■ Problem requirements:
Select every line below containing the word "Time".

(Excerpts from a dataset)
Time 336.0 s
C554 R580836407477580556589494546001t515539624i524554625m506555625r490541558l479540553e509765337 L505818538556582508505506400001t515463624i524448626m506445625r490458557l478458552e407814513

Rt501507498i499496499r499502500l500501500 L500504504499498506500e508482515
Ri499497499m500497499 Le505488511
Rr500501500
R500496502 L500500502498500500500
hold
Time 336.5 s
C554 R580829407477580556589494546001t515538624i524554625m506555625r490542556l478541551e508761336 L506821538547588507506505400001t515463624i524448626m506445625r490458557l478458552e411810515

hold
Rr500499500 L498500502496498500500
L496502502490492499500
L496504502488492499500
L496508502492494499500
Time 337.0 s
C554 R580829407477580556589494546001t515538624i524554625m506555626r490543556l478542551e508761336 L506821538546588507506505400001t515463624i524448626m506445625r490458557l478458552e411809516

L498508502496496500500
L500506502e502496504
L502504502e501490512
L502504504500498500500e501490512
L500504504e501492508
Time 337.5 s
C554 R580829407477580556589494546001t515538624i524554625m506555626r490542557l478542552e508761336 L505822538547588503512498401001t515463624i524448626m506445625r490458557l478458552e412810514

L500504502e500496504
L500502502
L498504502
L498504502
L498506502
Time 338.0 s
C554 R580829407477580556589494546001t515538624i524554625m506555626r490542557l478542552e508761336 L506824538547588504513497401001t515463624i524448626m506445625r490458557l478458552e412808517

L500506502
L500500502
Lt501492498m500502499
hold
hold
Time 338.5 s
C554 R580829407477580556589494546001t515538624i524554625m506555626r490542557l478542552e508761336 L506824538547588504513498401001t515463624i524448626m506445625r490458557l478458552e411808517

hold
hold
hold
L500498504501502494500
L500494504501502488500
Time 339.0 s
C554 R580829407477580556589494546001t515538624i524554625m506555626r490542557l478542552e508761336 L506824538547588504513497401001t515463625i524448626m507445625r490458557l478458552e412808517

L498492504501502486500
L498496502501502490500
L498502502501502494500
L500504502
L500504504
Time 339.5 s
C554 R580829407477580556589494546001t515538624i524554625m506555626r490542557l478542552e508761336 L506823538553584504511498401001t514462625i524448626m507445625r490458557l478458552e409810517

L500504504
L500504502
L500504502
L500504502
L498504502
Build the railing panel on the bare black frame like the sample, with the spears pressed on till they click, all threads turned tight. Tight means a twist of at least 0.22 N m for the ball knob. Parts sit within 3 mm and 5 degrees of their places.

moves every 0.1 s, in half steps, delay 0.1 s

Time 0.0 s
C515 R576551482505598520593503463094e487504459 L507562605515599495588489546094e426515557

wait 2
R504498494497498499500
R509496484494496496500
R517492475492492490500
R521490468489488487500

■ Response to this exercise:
Time 336.0 s
Time 336.5 s
Time 337.0 s
Time 337.5 s
Time 338.0 s
Time 338.5 s
Time 339.0 s
Time 339.5 s
Time 0.0 s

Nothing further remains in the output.